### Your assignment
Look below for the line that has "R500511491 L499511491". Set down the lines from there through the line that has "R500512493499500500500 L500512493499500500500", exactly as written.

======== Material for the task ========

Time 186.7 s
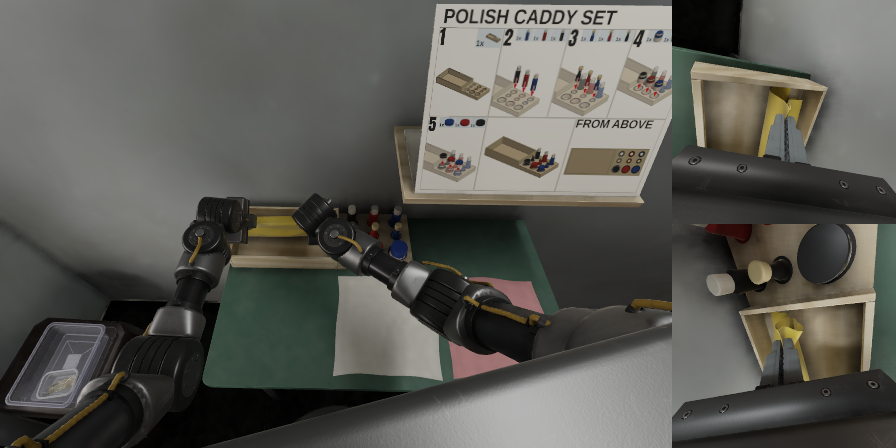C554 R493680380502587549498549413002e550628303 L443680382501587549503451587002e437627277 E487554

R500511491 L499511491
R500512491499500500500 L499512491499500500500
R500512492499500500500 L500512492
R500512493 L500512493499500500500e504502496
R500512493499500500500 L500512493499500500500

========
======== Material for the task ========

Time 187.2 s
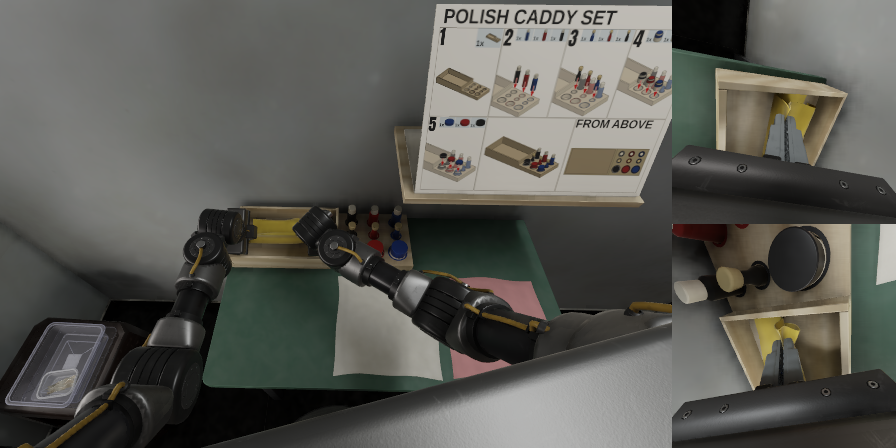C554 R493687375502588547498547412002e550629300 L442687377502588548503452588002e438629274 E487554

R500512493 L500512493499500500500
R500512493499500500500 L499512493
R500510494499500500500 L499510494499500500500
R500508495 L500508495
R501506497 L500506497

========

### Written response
R500511491 L499511491
R500512491499500500500 L499512491499500500500
R500512492499500500500 L500512492
R500512493 L500512493499500500500e504502496
R500512493499500500500 L500512493499500500500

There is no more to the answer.